71. ВОЗВРАЩЕНИЕ К ЖИЗНИ

Руссо совершенно успокоился относительно состояния своего подопечного; Тереза раззвонила всем соседкам, что благодаря предписаниям ученейшего врача г-на де Жюсьё здоровью Жильбера отныне ничто не угрожает, а между тем в этот период общей успокоенности юноша по причине собственного упрямства и неискоренимой мечтательности подвергался самой большой опасности, какая только могла быть.

Руссо мог бы считаться доверчивым, не пусти в душе его корни подозрительность, весьма основательно подкрепленная некоторыми философскими соображениями.

Зная, что Жильбер влюблен, и поймав его однажды на бунте против врачебных указаний, Руссо рассудил, что молодой человек вновь совершит ту же ошибку, если будет иметь слишком много свободы.

Поэтому Руссо, как заботливый отец семейства, более тщательно, чем обыкновенно, запер мансарду на замок, позволив in petto[168] Жильберу подходить к окну, но лишив его возможности выйти за дверь.
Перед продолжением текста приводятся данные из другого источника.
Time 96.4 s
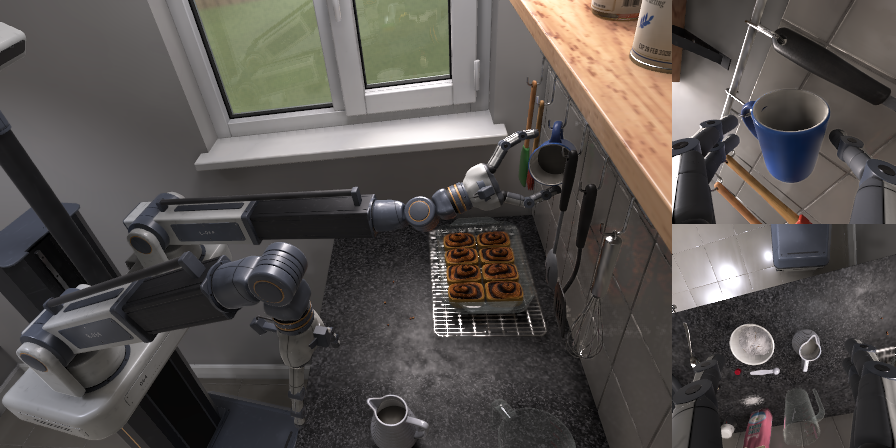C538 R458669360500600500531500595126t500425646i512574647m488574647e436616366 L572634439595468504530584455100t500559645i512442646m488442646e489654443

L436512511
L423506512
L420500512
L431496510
Невозможно даже высказать, до какой степени эта забота, превратившая чердак в тюрьму, подстегнула неистовство и изобретательность Жильбера.
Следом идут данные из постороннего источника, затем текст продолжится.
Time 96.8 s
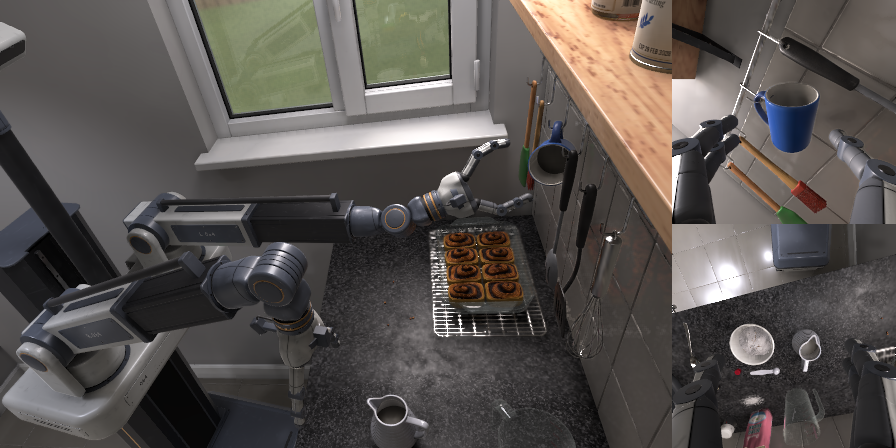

Для иных умов препятствия крайне плодотворны.

Куда больше, чем о скорейшем своем выздоровлении, Жильбер думал об Андреа, о счастье видеть ее, следить за нею, пусть даже издалека.
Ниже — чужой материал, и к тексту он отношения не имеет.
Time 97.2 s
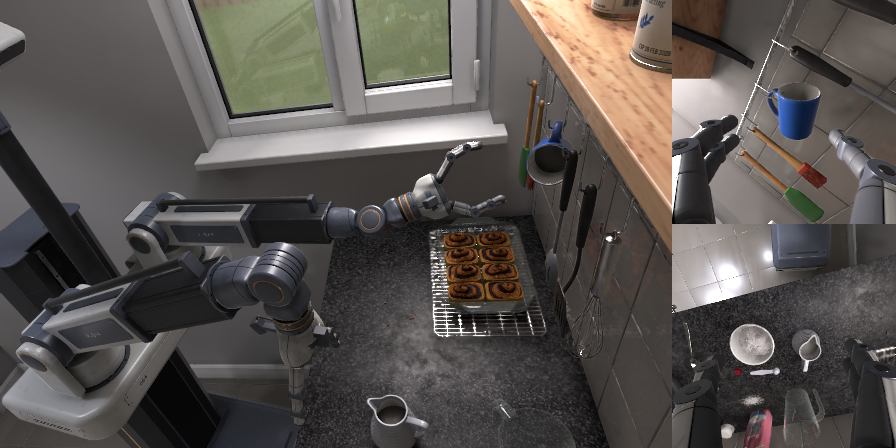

Но Андреа ни разу не показалась в окнах флигеля. И Жильбер, страстно пытавшийся сквозь толстые стены и плотные занавески проникнуть взглядом внутрь комнат, видел либо Николь, несущую лекарственные отвары на фарфоровом блюде, либо г-на де Таверне, который мерял шагами сад и время от времени яростно заправлял нос понюшкой табаку, словно желая прочистить мозги.

И все же эти картины несколько успокаивали молодого человека, так как свидетельствовали о болезни, а не о смерти.

«Там, за этой дверью, — думал Жильбер, — или за этой занавесью, дышит, томится и страдает та, которую я люблю и боготворю, та, при чьем появлении меня бросило бы в жар и по всему телу пробежала бы дрожь, та, в ком вся моя жизнь, кому посвящен каждый мой вздох».

И Жильбер раз по двадцать в час устремлялся к окну, внушая тем самым любопытной м-ль Шон опасение, как бы он не вывалился из него, наметанным взглядом прикидывал толщину внутренних стен флигеля, его размеры, и составлял в уме точный план: здесь, должно быть, спит г-н де Таверне, там службы и кухня, это комната Филиппа, это каморка, отведенная Николь, а вот тут — комната Андреа, святилище, за возможность хотя бы день постоять на коленях перед дверью которого юноша не раздумывая отдал бы жизнь.

По представлению Жильбера, святилище это представляло собой большую комнату, сообщающуюся с передней, от которой застекленной перегородкой была отделена каморка, где должна находиться, опять же по его предположению, кровать Николь.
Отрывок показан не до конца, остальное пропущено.